An increase in the activity of NADPH-dependent O 2 - -producing and ferrihemoglobin-reducing isoforms of cytochrome b 558 from membranes, mitochondria, and nuclei of cells of rats subjected to electrical stimulation of the supraoptic and paraventricular hypothalamic nuclei

Electrical stimulation of supraoptic nuclei (SON) and paraventricular nuclei (PVN) of the hypothalamus increases the immunoreactivity of the rat hypothalamus. However, molecular mechanisms of this effect associated with changes in the level of isoforms of cytochrome (cyt) b (558) in membranes, mitochondria, and nuclei of cells of rat organs (brain, liver, spleen, heart, and kidneys) are unknown. Determination of these factors was the aim of this study. The SON and PVN of the hypothalamus of white mature rats were subjected to electrical stimulation by rectangular electrical impulses.
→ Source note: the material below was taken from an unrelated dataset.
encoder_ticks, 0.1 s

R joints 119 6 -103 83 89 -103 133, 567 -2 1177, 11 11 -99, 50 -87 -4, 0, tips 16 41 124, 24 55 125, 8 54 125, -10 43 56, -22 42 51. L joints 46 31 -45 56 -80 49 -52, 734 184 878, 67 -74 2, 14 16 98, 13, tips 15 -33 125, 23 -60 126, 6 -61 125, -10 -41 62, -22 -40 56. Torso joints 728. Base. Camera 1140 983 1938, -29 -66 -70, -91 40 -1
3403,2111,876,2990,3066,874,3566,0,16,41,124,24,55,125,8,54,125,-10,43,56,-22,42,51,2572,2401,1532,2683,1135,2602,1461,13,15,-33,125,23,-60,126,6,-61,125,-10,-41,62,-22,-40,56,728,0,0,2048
The acidic cyt b (558) from cell membranes, mitochondria, and nuclei was extracted using ion-exchange chromatography of protein fractions with KM-52 and DE-52 celluloses. The electrical stimulation of the hypothalamus in the majority of cases resulted in an increase in the level of acidic cyt b (558) in the membranes, mitochondria, and nuclei of cells of all organs studied, especially the spleen. Cytochrome b (558) along with NADPH-dependent O (2) (-) -producing activity also had methemoglobin-reducing activity. On the basis of our results, it is possible to hypothesize that the molecular mechanisms that increase the immunoreactivity of SON and PVN of the hypothalamus are associated with an increase in the endogenous level and activity of isoforms of acidic cyt b (558) from membranes, mitochondria, and nuclei of cells. These mechanisms may also involve stimulation of the immune system, oxygen homeostasis, genome regulation, and energetic balance in the respiratory chain of mitochondria.